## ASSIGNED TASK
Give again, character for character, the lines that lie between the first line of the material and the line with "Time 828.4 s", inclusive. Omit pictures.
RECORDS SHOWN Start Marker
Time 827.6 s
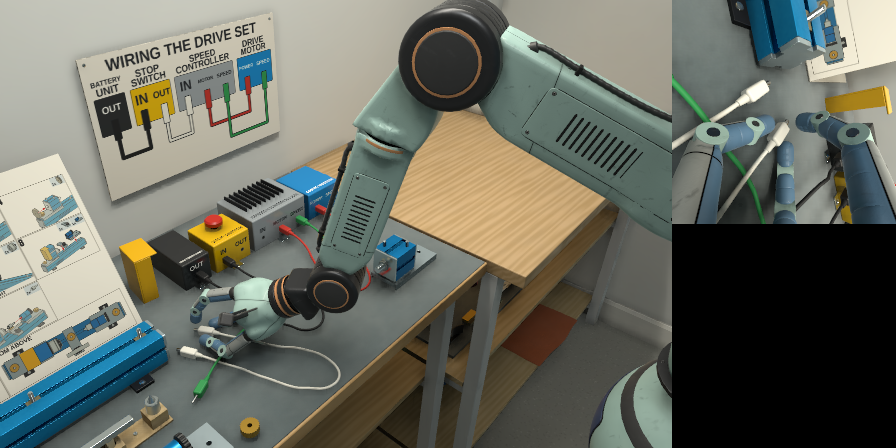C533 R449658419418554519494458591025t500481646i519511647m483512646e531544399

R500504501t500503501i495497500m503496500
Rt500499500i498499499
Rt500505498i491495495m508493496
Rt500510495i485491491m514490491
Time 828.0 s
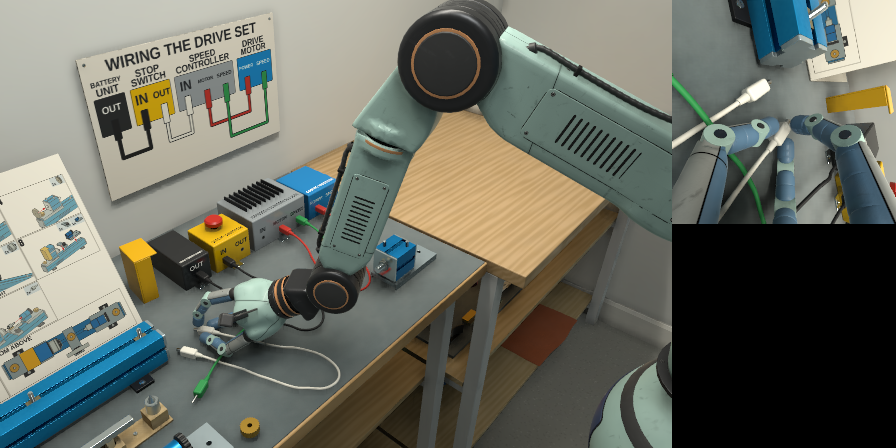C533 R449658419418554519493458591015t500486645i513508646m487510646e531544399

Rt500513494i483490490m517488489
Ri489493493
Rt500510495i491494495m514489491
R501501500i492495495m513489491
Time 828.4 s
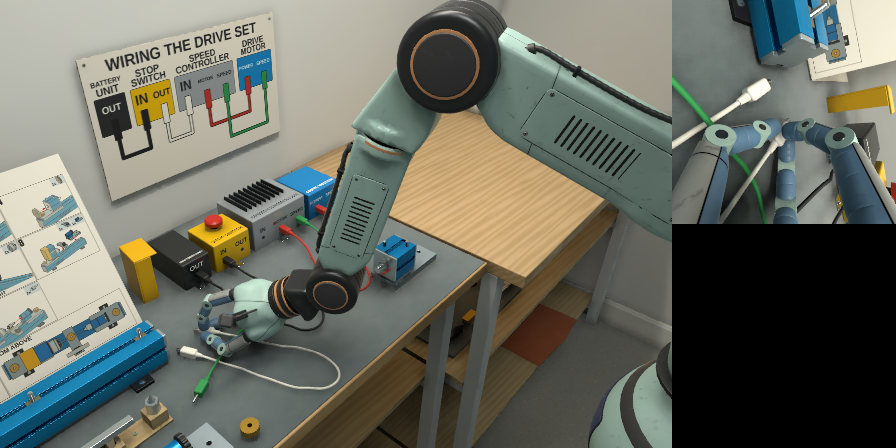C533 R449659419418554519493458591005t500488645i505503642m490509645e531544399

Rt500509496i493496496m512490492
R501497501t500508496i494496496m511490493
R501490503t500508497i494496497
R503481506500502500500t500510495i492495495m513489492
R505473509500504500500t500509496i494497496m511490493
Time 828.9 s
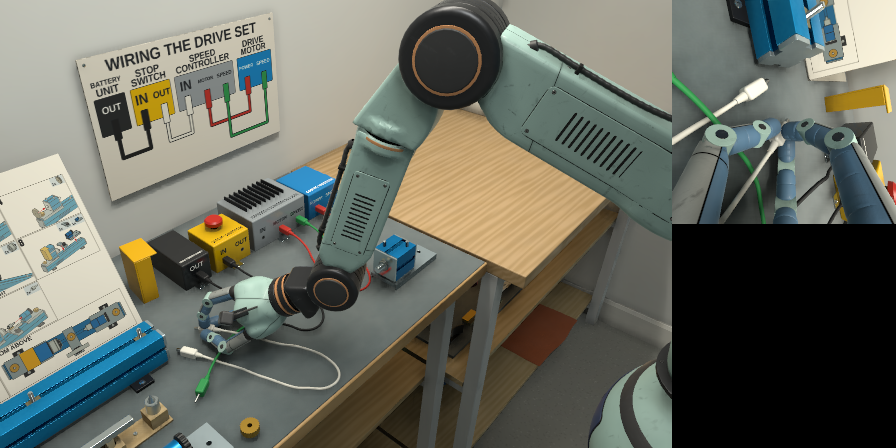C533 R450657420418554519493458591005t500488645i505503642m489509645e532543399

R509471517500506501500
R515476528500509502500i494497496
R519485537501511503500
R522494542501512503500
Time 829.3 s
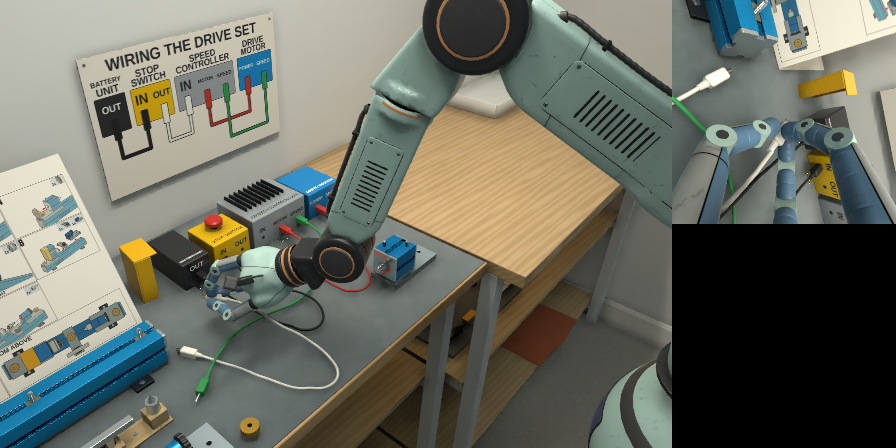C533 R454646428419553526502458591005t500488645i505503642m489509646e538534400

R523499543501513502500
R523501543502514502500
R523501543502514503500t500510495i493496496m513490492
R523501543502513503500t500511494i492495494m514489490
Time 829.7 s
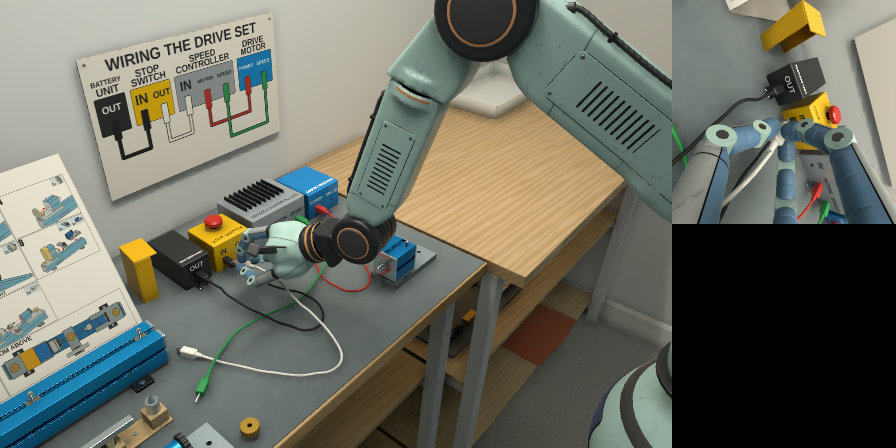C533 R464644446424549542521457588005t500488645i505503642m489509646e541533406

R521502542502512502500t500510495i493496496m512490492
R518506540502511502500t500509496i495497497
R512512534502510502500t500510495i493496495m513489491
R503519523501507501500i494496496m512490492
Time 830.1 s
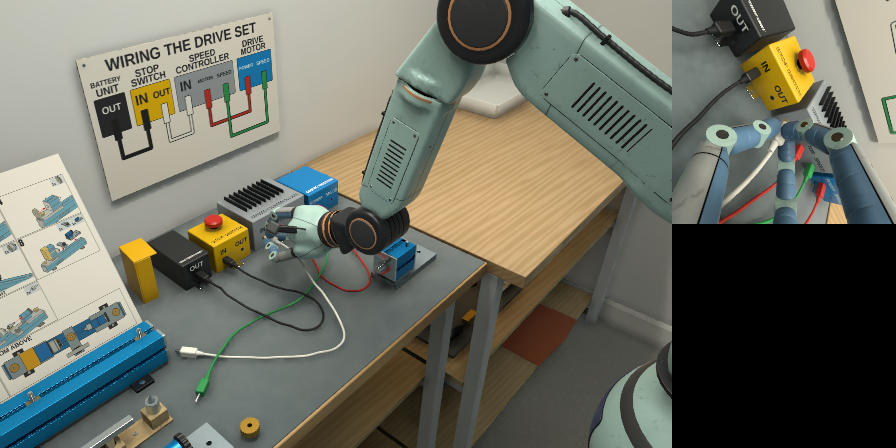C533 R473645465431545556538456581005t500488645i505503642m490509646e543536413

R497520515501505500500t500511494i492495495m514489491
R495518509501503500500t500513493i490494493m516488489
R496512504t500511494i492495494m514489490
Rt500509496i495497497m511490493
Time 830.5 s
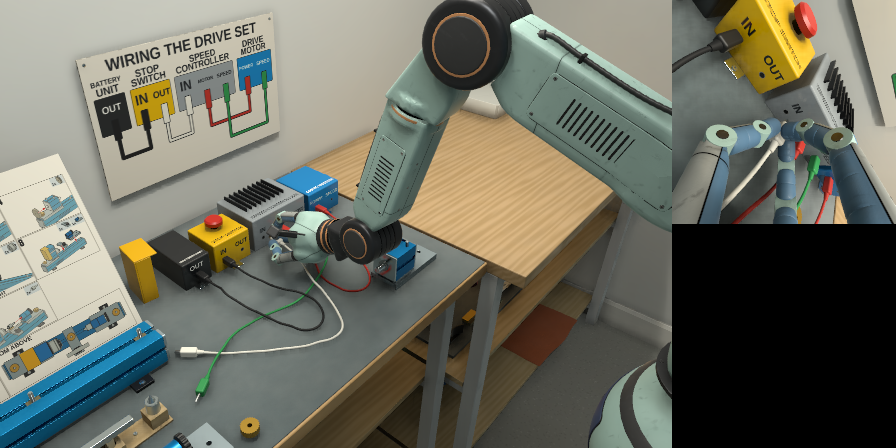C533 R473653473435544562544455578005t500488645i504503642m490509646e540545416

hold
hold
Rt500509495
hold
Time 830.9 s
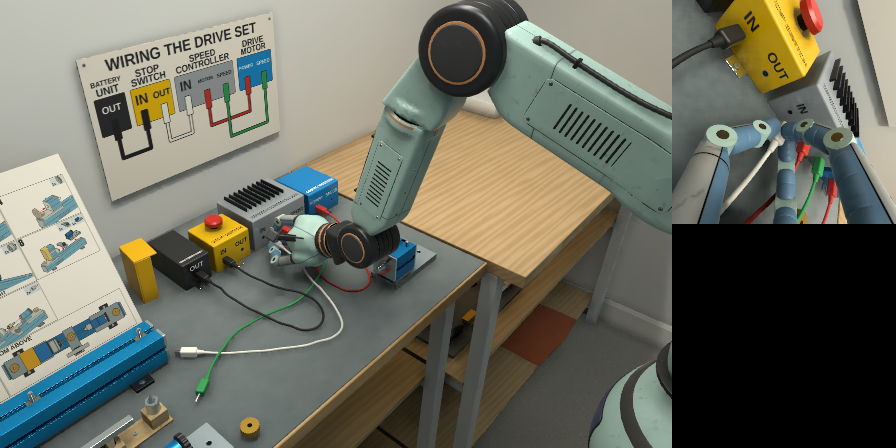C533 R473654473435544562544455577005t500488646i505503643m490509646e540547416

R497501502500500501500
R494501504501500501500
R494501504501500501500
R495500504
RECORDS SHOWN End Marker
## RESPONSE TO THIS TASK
Time 827.6 s
C533 R449658419418554519494458591025t500481646i519511647m483512646e531544399

R500504501t500503501i495497500m503496500
Rt500499500i498499499
Rt500505498i491495495m508493496
Rt500510495i485491491m514490491
Time 828.0 s
C533 R449658419418554519493458591015t500486645i513508646m487510646e531544399

Rt500513494i483490490m517488489
Ri489493493
Rt500510495i491494495m514489491
R501501500i492495495m513489491
Time 828.4 s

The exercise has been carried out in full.